The preferred alternative includes a half-mile-long east-bound only bus lane from Wheeler Avenue Lane to Roth Street to enable people riding buses to avoid some of the congestion that makes bus travel times less reliable. To address cut-through traffic in neighborhoods and mitigate congestion, city staff also conducted successful pilot projects and engaged residents in separate Duke Street Traffic Mitigation and Duke Street/West Taylor Run projects.

To appreciate the importance of improving transit on Duke Street, one might consider current bus ridership and already-approved development plans: Weekday bus ridership in the Duke Street corridor is steadily increasing and now exceeds pre-pandemic levels. It is the second highest bus ridership corridor in Alexandria. Mixed-use development of the former Landmark Mall is expected to deliver about 1,000 new residential units in 2026 and 2,500 units at full build-out; the new Inova Alexandria Hospital is expected to open in 2028 with about 2,000 employees. Improved transit on Duke Street is needed to serve existing and future residents and commuters.
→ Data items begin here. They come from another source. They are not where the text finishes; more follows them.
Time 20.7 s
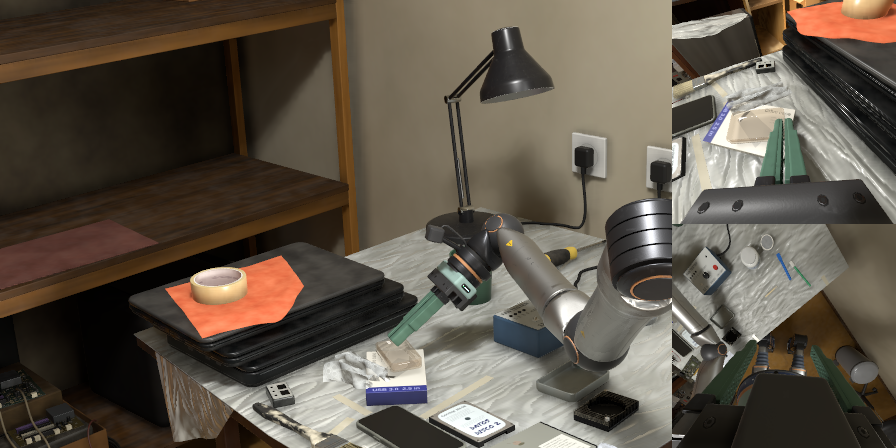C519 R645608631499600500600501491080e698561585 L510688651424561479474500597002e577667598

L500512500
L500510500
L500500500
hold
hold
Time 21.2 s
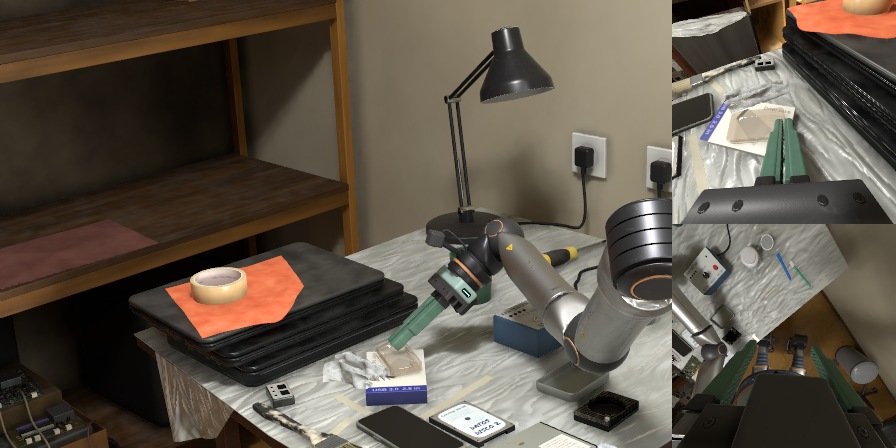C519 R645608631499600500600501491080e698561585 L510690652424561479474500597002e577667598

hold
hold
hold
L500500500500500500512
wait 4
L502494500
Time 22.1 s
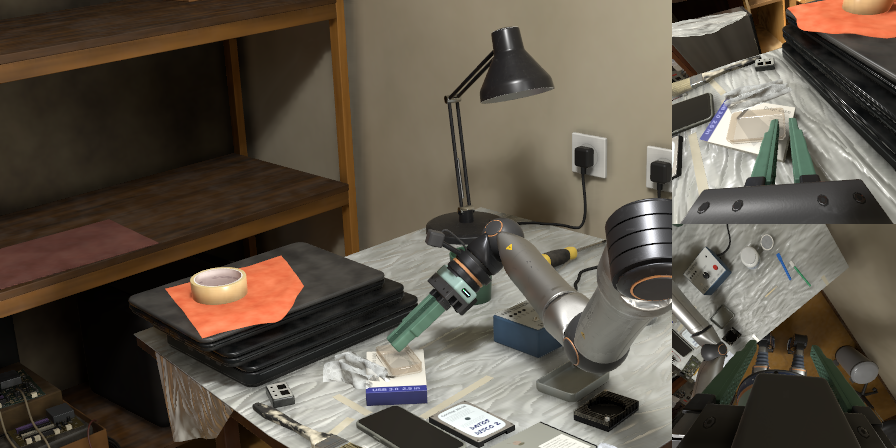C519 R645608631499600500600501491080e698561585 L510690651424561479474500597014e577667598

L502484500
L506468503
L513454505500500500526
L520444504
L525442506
Here in Alexandria, improved transit on Duke Street has been our shared goal since 2008, when Council approved a Transportation Master Plan to transform this section of Duke Street into one of three high-capacity transit corridors in the city. Subsequent City Councils approved a 2012 Transitway Feasibility Study, 2016 and 2019 grant applications for design and construction funding and a 2021 community-driven Alexandria Mobility Plan, that includes a strategy to “Build out the city’s priority transitway corridors and identify improvements on congested, high-ridership corridors.”

The Advisory Group’s recommended preferred near-term alternative is not the most aggressive bus-transit configuration, but one that considered resident input and balanced tradeoffs consistent with our city’s vision to provide “Safe, seamless, and connected mobility options foster a thriving Alexandria for all.”